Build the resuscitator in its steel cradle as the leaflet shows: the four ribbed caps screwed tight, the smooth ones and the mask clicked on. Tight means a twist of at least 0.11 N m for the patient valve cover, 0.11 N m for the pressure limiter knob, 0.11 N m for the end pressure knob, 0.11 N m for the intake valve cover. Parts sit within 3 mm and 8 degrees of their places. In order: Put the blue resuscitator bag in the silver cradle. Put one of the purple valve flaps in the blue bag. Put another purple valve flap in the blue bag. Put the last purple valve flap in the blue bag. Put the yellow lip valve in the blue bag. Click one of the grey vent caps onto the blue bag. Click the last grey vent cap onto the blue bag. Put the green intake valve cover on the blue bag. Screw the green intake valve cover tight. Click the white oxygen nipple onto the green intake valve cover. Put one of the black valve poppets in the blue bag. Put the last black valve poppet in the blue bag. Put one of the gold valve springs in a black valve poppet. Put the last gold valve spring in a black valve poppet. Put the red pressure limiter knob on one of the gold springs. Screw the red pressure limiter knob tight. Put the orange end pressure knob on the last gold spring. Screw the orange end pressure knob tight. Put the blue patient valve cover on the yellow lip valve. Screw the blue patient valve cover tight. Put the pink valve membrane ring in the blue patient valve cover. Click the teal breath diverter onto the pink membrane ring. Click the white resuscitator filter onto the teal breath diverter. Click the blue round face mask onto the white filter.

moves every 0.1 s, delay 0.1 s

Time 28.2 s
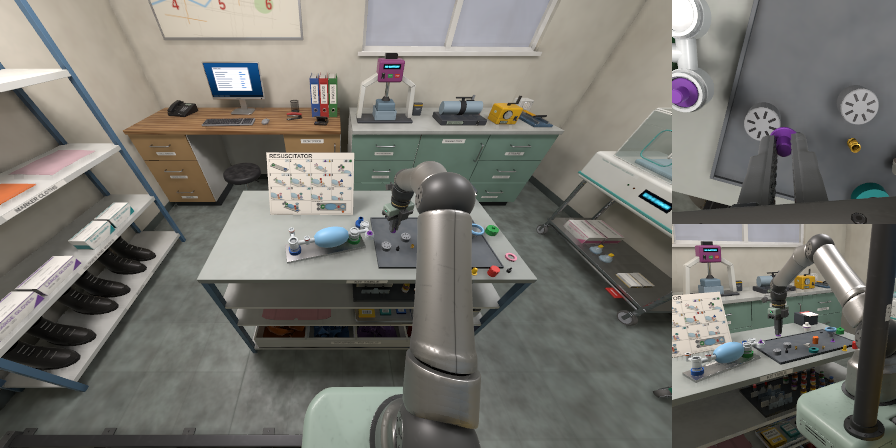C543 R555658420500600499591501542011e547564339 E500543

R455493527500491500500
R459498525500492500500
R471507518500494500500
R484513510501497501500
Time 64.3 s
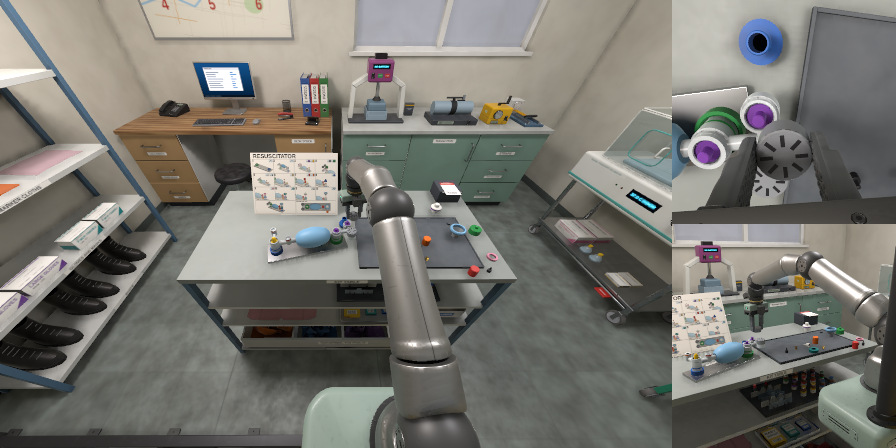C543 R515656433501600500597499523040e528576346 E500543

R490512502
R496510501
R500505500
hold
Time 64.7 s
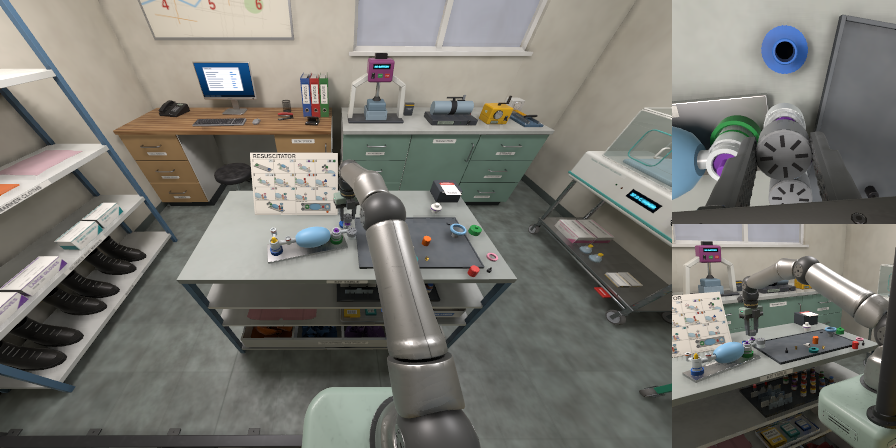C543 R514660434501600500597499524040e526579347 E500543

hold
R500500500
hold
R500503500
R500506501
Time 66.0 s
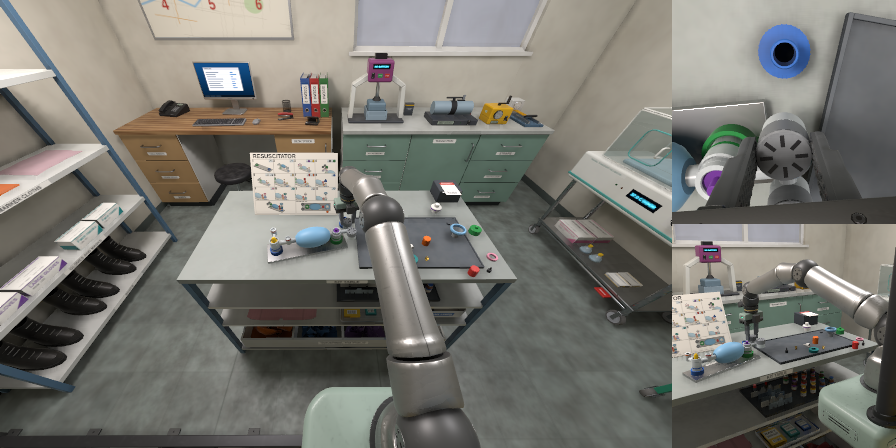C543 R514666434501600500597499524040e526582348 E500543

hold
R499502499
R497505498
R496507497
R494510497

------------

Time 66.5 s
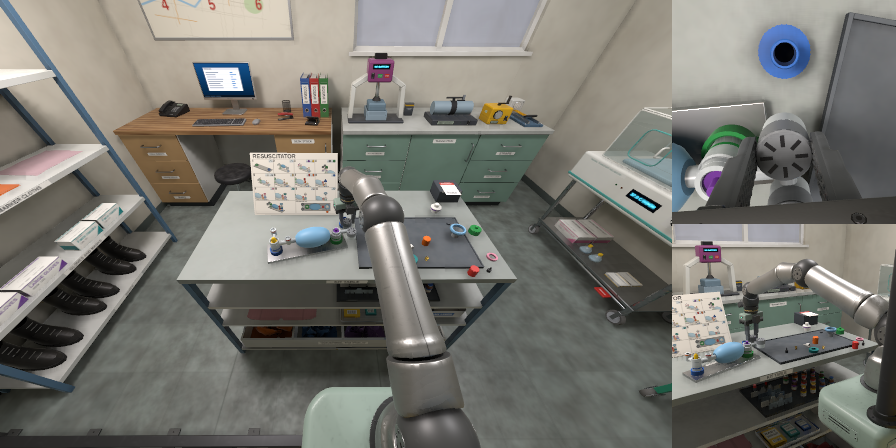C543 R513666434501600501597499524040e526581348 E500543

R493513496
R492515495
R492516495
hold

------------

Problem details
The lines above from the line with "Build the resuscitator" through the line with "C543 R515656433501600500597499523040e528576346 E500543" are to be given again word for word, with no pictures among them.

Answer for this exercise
Build the resuscitator in its steel cradle as the leaflet shows: the four ribbed caps screwed tight, the smooth ones and the mask clicked on. Tight means a twist of at least 0.11 N m for the patient valve cover, 0.11 N m for the pressure limiter knob, 0.11 N m for the end pressure knob, 0.11 N m for the intake valve cover. Parts sit within 3 mm and 8 degrees of their places. In order: Put the blue resuscitator bag in the silver cradle. Put one of the purple valve flaps in the blue bag. Put another purple valve flap in the blue bag. Put the last purple valve flap in the blue bag. Put the yellow lip valve in the blue bag. Click one of the grey vent caps onto the blue bag. Click the last grey vent cap onto the blue bag. Put the green intake valve cover on the blue bag. Screw the green intake valve cover tight. Click the white oxygen nipple onto the green intake valve cover. Put one of the black valve poppets in the blue bag. Put the last black valve poppet in the blue bag. Put one of the gold valve springs in a black valve poppet. Put the last gold valve spring in a black valve poppet. Put the red pressure limiter knob on one of the gold springs. Screw the red pressure limiter knob tight. Put the orange end pressure knob on the last gold spring. Screw the orange end pressure knob tight. Put the blue patient valve cover on the yellow lip valve. Screw the blue patient valve cover tight. Put the pink valve membrane ring in the blue patient valve cover. Click the teal breath diverter onto the pink membrane ring. Click the white resuscitator filter onto the teal breath diverter. Click the blue round face mask onto the white filter.

moves every 0.1 s, delay 0.1 s

Time 28.2 s
C543 R555658420500600499591501542011e547564339 E500543

R455493527500491500500
R459498525500492500500
R471507518500494500500
R484513510501497501500
Time 64.3 s
C543 R515656433501600500597499523040e528576346 E500543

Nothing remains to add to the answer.